Along with noting and endorsing the strategic direction of travel, the deiiverance calls on Church of Scotland members to adopt CrossReach as their chosen charity and make regular donations to support its work.


The Guild deliverance congratulates the organisation on its 130th anniversary, encourages congregations without a Guild to try establishing one, and Presbyteries and Kirk Sessions to consider their relationship with the Guild and support of Guild projects. It also notes that individuals can join the Guild by contacting the national office, particularly where there is no group in their own church.

Highlights of the past year include two ‘Big Sing’ events, with over a thousand people at each, which raised thousands of pounds to support the work of the Synod of Livingstonia in the Church of Central Africa Presbyterian in Malawi; the Annual Gathering in Dundee and a Regional Gathering in Kelso.
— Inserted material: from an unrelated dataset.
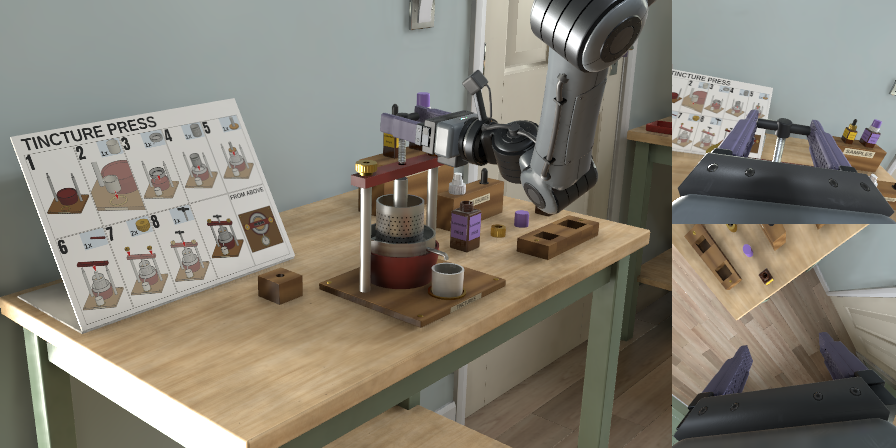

Guild membership is recorded as just over 20,000 in 821 groups; and project donations to the six current supported charities totalled £343,000 by February this year.


The report of the Chaplains’ Committee presents an Armed Forces Covenant to which the Church is invited to subscribe.
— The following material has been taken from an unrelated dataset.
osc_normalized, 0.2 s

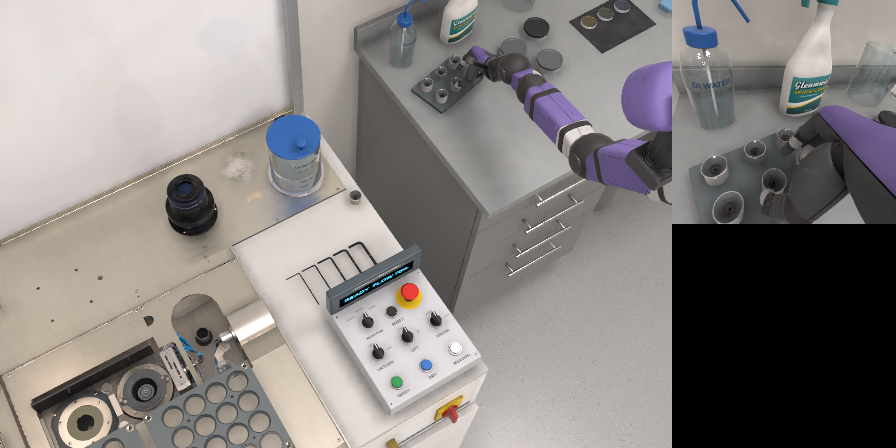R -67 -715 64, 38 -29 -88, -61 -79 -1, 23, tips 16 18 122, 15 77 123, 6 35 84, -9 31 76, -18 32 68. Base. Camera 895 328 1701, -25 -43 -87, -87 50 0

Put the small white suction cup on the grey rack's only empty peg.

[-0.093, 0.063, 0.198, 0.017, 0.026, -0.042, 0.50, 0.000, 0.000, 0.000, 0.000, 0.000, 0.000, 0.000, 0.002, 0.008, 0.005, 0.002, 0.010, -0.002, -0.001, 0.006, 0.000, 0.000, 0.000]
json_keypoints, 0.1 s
The principles enshrined in the covenant are that ‘no member of the Armed Forces community should face disadvantage in the provision of public and commercial services’ and ‘in some circumstances special treatment may be appropriate, especially for the injured or bereaved’.
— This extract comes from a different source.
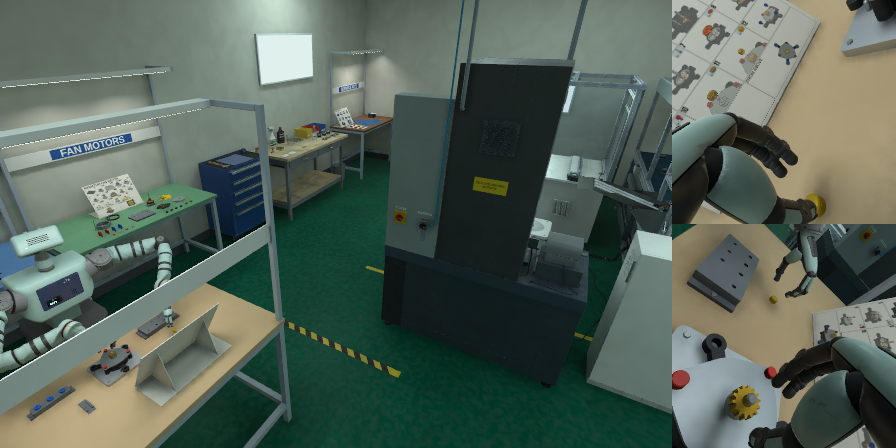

Practical steps include urging presbyteries to appoint veterans’ champions, and churches supporting the Armed Forces community through pastoral care and signposting them to appropriate resources. There is also a commitment to provide support in the employment of veterans through the Church recruitment practices.

The Covenant, the report states, is ‘a solemn undertaking for action in support of those who have defended our Nation’.


The Ecumenical Relations Committee reflects on the 500th anniversary of the Reformation, which it says is an opportunity ‘to reflect on the historical significance of the Reformation as well as the imperative of continual reform within the life of the Church, both nationally and internationally’. The Assembly is asked to ‘renew its commitment to the vision expressed in eccleia reformata, semper reformanda’ [“A reformed Church is always requiring to be reformed”] within the communion of the One Holy Catholic and Apostolic Church’.

Among the reports of relations with other churches are updates on ‘helpful and constructive’ discussions with the United Free Church of Scotland, which last year withdrew from its Covenant with the Church of Scotland; and an initial conversation with the United Reformed Church ‘on the nature of the relationship between our two churches’.

The Joint Commission on Doctrine (of the Church of Scotland and Roman Catholic Church in Scotland) has embarked on a new cycle of discussion; a new bilateral process has been established with the Scottish Episcopal Church, called ‘Our Common Calling’; and the Contact Group formed with the Church of England in the wake of the signing of the Columba Declaration has begun its work.

Action of Churches Together in Scotland (ACTS) is to undergo a comprehensive external review of its work, in response to the changed ecumenical landscape in Scotland since it was established in 1990.


The Safeguarding report notes that in 2017 the Church will ‘celebrate the journey taken by the Church of Scotland over the past 20 years’, during which it has ‘evolved from a focus on criminal record checks… to the inclusion of training, multi-agency working and extending the remit to protecting adults at risk’.

It notes that Safeguarding is a Gospel imperative, and ‘there will never be a time when it will be said that the work is complete’.

It also celebrates what it describes as ‘a major national Safeguarding achievement’ in registering 38,000 posts and 35,000 people with the protection of vulnerable groups (PVG) scheme since 2011: “Through its commitment to the PVG Scheme, the Church of Scotland has ensured the safe recruitment of more volunteers than any other Third Sector organisation.”